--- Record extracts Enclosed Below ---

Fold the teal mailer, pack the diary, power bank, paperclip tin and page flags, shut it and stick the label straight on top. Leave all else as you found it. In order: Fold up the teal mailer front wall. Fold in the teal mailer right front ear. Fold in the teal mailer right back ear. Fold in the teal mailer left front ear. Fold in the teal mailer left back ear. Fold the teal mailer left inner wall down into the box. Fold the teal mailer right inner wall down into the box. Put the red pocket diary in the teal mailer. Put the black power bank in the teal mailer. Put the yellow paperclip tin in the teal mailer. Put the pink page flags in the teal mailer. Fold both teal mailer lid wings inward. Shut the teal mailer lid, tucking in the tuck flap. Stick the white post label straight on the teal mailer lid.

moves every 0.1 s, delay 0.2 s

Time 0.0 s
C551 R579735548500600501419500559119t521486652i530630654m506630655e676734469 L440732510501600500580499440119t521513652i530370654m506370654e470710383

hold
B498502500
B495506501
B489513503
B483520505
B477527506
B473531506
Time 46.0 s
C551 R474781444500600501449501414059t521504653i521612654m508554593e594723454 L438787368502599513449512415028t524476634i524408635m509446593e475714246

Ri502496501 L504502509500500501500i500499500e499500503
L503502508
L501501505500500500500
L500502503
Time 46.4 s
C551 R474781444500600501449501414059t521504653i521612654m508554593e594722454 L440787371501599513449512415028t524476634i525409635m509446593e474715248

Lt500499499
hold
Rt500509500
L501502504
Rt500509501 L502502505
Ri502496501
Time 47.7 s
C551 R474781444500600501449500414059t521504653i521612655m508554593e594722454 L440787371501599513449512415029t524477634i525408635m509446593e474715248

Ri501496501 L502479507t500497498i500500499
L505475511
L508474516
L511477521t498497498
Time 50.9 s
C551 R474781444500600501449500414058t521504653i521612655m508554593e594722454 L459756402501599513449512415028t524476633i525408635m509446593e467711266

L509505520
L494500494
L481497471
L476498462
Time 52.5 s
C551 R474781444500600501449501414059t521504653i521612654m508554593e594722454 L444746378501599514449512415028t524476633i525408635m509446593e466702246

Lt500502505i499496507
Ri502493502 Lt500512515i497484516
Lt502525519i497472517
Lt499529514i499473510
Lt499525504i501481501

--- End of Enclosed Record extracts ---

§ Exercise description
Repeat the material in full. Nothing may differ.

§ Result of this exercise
Fold the teal mailer, pack the diary, power bank, paperclip tin and page flags, shut it and stick the label straight on top. Leave all else as you found it. In order: Fold up the teal mailer front wall. Fold in the teal mailer right front ear. Fold in the teal mailer right back ear. Fold in the teal mailer left front ear. Fold in the teal mailer left back ear. Fold the teal mailer left inner wall down into the box. Fold the teal mailer right inner wall down into the box. Put the red pocket diary in the teal mailer. Put the black power bank in the teal mailer. Put the yellow paperclip tin in the teal mailer. Put the pink page flags in the teal mailer. Fold both teal mailer lid wings inward. Shut the teal mailer lid, tucking in the tuck flap. Stick the white post label straight on the teal mailer lid.

moves every 0.1 s, delay 0.2 s

Time 0.0 s
C551 R579735548500600501419500559119t521486652i530630654m506630655e676734469 L440732510501600500580499440119t521513652i530370654m506370654e470710383

hold
B498502500
B495506501
B489513503
B483520505
B477527506
B473531506
Time 46.0 s
C551 R474781444500600501449501414059t521504653i521612654m508554593e594723454 L438787368502599513449512415028t524476634i524408635m509446593e475714246

Ri502496501 L504502509500500501500i500499500e499500503
L503502508
L501501505500500500500
L500502503
Time 46.4 s
C551 R474781444500600501449501414059t521504653i521612654m508554593e594722454 L440787371501599513449512415028t524476634i525409635m509446593e474715248

Lt500499499
hold
Rt500509500
L501502504
Rt500509501 L502502505
Ri502496501
Time 47.7 s
C551 R474781444500600501449500414059t521504653i521612655m508554593e594722454 L440787371501599513449512415029t524477634i525408635m509446593e474715248

Ri501496501 L502479507t500497498i500500499
L505475511
L508474516
L511477521t498497498
Time 50.9 s
C551 R474781444500600501449500414058t521504653i521612655m508554593e594722454 L459756402501599513449512415028t524476633i525408635m509446593e467711266

L509505520
L494500494
L481497471
L476498462
Time 52.5 s
C551 R474781444500600501449501414059t521504653i521612654m508554593e594722454 L444746378501599514449512415028t524476633i525408635m509446593e466702246

Lt500502505i499496507
Ri502493502 Lt500512515i497484516
Lt502525519i497472517
Lt499529514i499473510
Lt499525504i501481501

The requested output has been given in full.